The Grow Write Guild’s fourth prompt is to write about our gardening mentors or muses.
It would be obvious for me to write about Henry Mitchell, the late Washington Post garden writer for whom this blog is named. But I think I should actually write about the fellow who piqued my interest in gardening in the first place: Geoff Hamilton.
In late 1994 and early 1995, I lived and worked in London. I didn’t have a television in my flat. On the weekends, I explored the rest of Great Britain.
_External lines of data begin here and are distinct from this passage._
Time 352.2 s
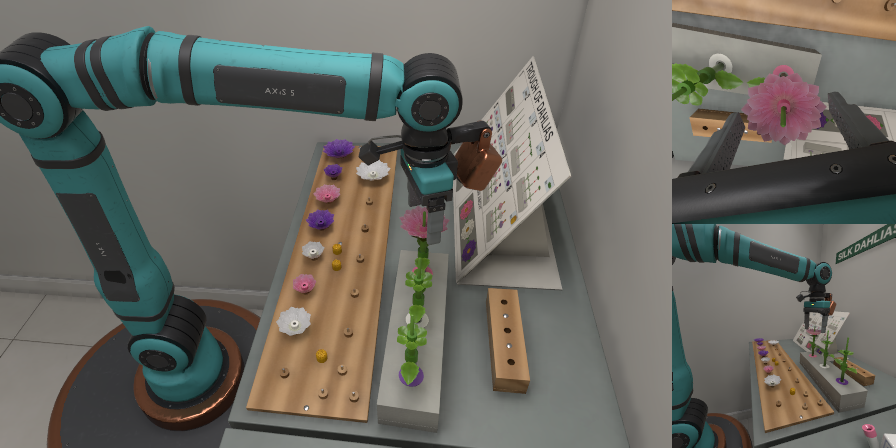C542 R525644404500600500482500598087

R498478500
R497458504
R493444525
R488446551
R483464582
One night in Salisbury, after a long day of hiking around Avebury, I returned to my room at the B&B and switched on the telly to see if I could catch up with what my work friends were talking about.
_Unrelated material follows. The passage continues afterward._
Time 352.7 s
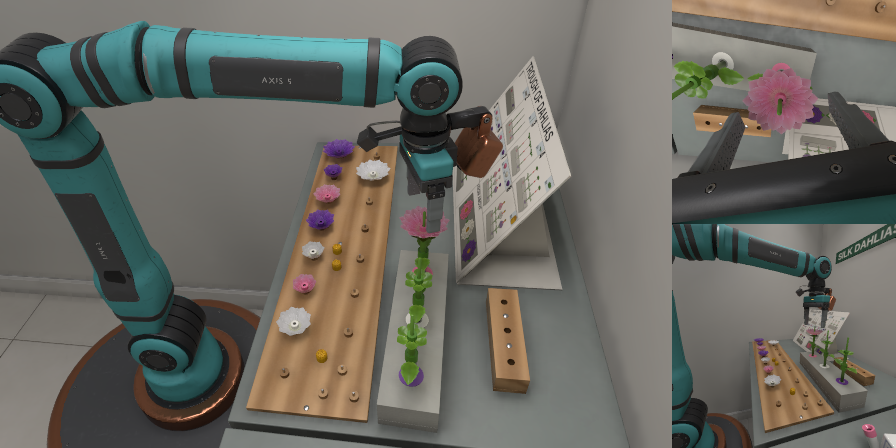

Coronation Street wasn’t on at the time, I suppose, but Cottage Gardens was. I must have come to the program as a lesser-of-two-evils option, because I had no real interest in gardening at the time. Geoff Hamilton turned that around.
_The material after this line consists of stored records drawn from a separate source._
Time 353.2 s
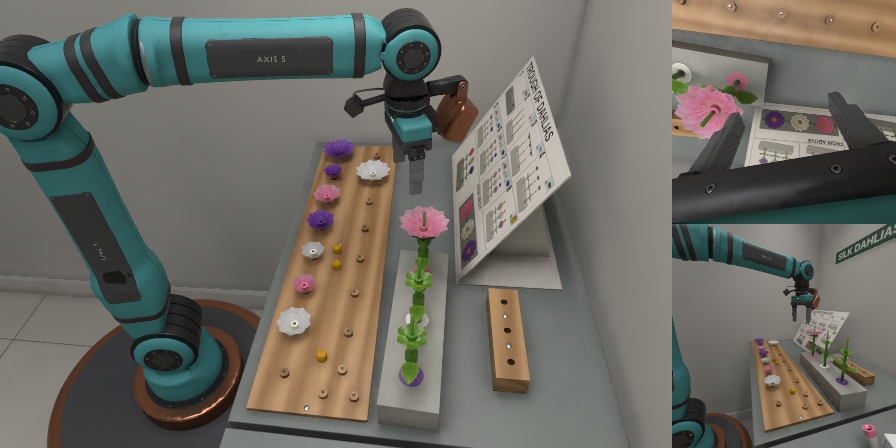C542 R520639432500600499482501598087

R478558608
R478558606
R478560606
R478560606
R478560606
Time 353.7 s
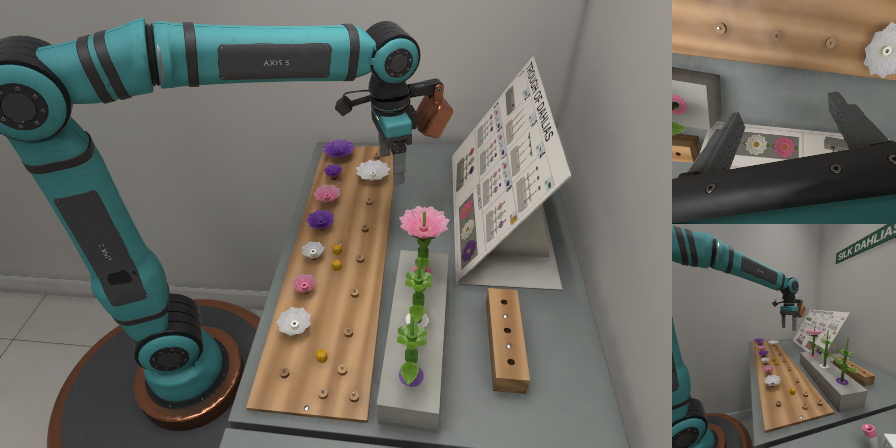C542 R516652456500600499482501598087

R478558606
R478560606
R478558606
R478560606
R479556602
Geoff (may I call you Geoff, Mr. Hamilton?) revealed to me during the episode of Cottage Gardens that gardening could be a bit more than a row of boxwoods as a foundation planting or a pot of rangy tomatoes in the backyard. I liked him tremendously. He was charismatic in an avuncular, everyday-man sense; a helpful neighbor showing you the ropes.
He promoted organic gardening before it became trendy, emphasizing the value of composting. He showed his audience how to garden economically–an attractive prospect to a broke, freshly-minted university graduate who likes to do things herself. I found him and his program so enchanting that a week or two later I spied his book, Geoff Hamilton’s Cottage Gardens, in a bookstore and snapped up a copy. Geoff began to teach me the language of gardening (“what do you mean by a “border”?), and particularly botanical Latin. I couldn’t tell a Pelargonium from a Polemonium. But his friendly tone and practical advice, both in his writing and on his program, encouraged me to stick with it.
I met plants I’d never seen at home in the US and learned ideas I’d never considered. Growing vegetables in the flower garden? Apple trees as a fence? That I could step over? I can grow a rose from a cutting? What’s a courgette? or an aubergine? (Americans: That’s zucchini and eggplant, respectively.)
I watched his show faithfully each weekend when I traveled, and read his book cover to cover and back again. When I came back to the US, I was determined to launch a cottage garden in my first apartment. I wasn’t terribly successful in my attempt to grow Canterbury bells (Campanula medium) on my not-quite-a-real-windowsill, but the Ageratum did surprisingly well.
I began to experiment, to read further, and to collect gardening books. Barbara Damrosch was my next mentor, and her Garden Primer helped me begin to appreciate the differences in climate, day length and light intensity, and other factors that I would need to translate from Cottage Gardens in order to make the dream garden I had mentally planted come to fruition (once I had a plot of earth to call my own).
Geoff Hamilton passed away in 1996. I still draw inspiration from Cottage Gardens (the book). I’d love to get a DVD copy of the series that first engaged me with gardening. I can’t find the series episodes on YouTube, but there are plenty of videos featuring Geoff in his role as master mentor. This one is fine representative; I love even now how shocked I feel when I see him rip up those gorgeous flowers to prepare the bed for the next season, and his tip about how to choose plants at the garden center is good advice for both novice gardeners, and ones who should know better than to buy the big show-offs on the first table in the door.
Here’s is Hamilton’s obituary from The Independent.
I remember Geoff dying in 1996, it was such a shock. I think he influenced me as well but I didnt have much of a garden then so I had to wait patiently. I do like the idea of you trying to grow canterbury bells on your windowsill
It’s pretty absurd, when I look back on it. I think I was so enchanted by the prospect of those flowers, combined with my complete naivete about gardening, that it didn’t even occur to me that they might not be the optimal choice for a potted plant in an apartment. Nothing teaches like experience. 🙂
So interesting to read about your early garden days. I watched the youtube episode and am hooked. Would be nice indeed to see the entire series.